“Self-Care” Revisited

How We Talk To Ourselves

Tony Robinson / 10.20.23

I’m catching up on some of my favorite podcasts and recommend this one from Ezra Klein (although one of his colleagues sits in for him as the interviewer. Ezra’s on “book leave”). This one is with the psychiatrist Pooja Lakshmin on her new book, Real Self-Care. 

For those who are perhaps sick of hearing about “self-care,” the conversation begins at a helpful place. The words are overused. Worse, they have been turned into a preoccupation with externals: products you buy, life-hacks you are to implement, stuff you apply to your body, indulgences like Starbucks milkshakes masquerading as a “coffee drink.”

Real self-care, according to Lakshmin, is not an external job, but an internal one, which recalls what Abraham Lincoln said about happiness, that it’s an ‘inside job.’ Lakshmin focuses on four elements of real self-care: boundaries, self-compassion, values, and agency. The whole podcast is worth listening to, but here I want to focus primarily on the second element, self-compassion and particularly how that expresses itself in our “self-talk,” the words we say to ourselves.

Which turn out, at least often, to be hard, harsh, and even mean. We are often tough on ourselves, hammering ourselves with the harshest of judgments. Telling ourselves we’re never “good enough” or haven’t “done” enough. Which is, of course, usually true. We’re not always all that great. Sometimes we’re idiots. And, to be sure, in a broken and bruised world, there’s always more we could do and should do. But instead of confessing our sin/ failure/ foolishness, and then hearing and receiving the words of grace from a merciful God, we keep up the internal patter of critique, even denunciation.

Back when I was doing more pastoral work/ counseling, the thing I most often found myself saying to people was, “I think you are being a little hard on yourself.”

“Self-compassion,” doesn’t mean filling the air around ourselves with silly “happy-talk” or platitudes about how great we are.
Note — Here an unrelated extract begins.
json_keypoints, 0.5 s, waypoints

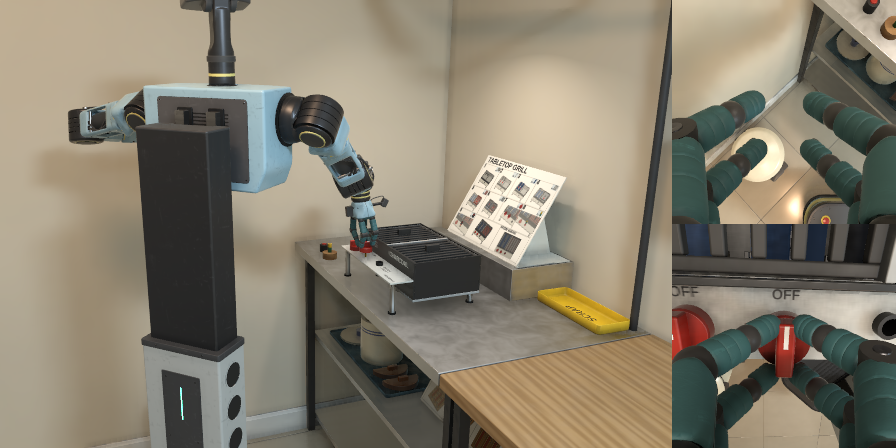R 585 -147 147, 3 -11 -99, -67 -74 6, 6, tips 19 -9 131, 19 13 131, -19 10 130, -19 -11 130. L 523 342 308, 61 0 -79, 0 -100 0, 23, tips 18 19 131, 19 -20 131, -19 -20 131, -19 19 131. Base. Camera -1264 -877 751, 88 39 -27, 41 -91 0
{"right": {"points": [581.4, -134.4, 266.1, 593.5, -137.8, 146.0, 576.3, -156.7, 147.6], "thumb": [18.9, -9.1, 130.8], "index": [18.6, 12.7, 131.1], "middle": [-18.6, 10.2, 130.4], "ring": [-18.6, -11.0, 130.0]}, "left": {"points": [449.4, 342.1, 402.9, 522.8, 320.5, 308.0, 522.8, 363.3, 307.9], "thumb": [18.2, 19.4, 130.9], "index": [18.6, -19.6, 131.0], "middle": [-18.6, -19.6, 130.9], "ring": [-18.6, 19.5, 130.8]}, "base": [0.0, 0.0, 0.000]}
But it does mean going easier on yourself than you maybe you have been. It means picking up on the good you have done and are doing as much, or more, as what you haven’t gotten to. It means, if you are a Christian, letting God be God for you and trusting, as I sometimes say during the words of assurance time in worship, “There is more grace in God than there is sin in us.” If God has judged us so graciously, who are we to disagree?
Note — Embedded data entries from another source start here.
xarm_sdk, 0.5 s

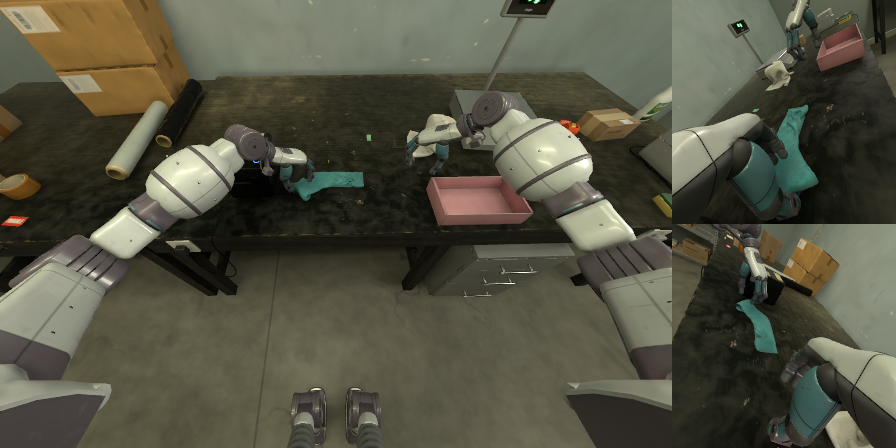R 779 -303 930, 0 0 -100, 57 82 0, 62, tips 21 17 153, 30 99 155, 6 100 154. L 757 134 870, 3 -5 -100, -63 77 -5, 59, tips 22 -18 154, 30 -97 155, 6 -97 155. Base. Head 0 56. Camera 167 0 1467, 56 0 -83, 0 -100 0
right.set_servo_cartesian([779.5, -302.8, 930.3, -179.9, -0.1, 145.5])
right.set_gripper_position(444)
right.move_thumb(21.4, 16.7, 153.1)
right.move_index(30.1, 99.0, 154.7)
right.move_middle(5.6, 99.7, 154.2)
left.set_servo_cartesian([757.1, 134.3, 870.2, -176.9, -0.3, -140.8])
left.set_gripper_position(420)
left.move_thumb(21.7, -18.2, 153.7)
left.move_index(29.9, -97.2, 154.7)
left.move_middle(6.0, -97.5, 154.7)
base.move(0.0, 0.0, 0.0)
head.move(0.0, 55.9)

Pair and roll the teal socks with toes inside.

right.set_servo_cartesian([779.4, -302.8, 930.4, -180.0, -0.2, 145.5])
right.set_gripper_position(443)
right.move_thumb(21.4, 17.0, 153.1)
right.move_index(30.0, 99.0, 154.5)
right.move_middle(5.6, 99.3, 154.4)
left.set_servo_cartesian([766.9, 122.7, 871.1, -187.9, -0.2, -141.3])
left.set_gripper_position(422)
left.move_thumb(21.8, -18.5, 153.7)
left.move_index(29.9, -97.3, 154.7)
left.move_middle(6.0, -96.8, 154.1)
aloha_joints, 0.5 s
I think a lot of us inherit our steady pattern of negative self-talk from our parents. Not blaming them. Just noting it. I remember my Dad sometimes muttering, on a day when he wasn’t at work, “Really haven’t gotten anything at all done today!” He was not congratulating himself! My Mom had her own way of basically cursing herself. It’s not a question of “blame” here. But parents pass on far more than they intend, things we pick up on as kids and repeat. And of course many kids get messages from their parents about themselves that aren’t very loving ones.

On top of that, plenty in the culture (and sometimes in the church) provides a steady background chatter about our looks, our weight, our clothes, our resume, our unaccomplished to-do lists, and our failure to be as brilliant and accomplished as we really should be. Does it work? Does it help? Not really. It’s hammering ourselves with what Scripture calls “the Law.”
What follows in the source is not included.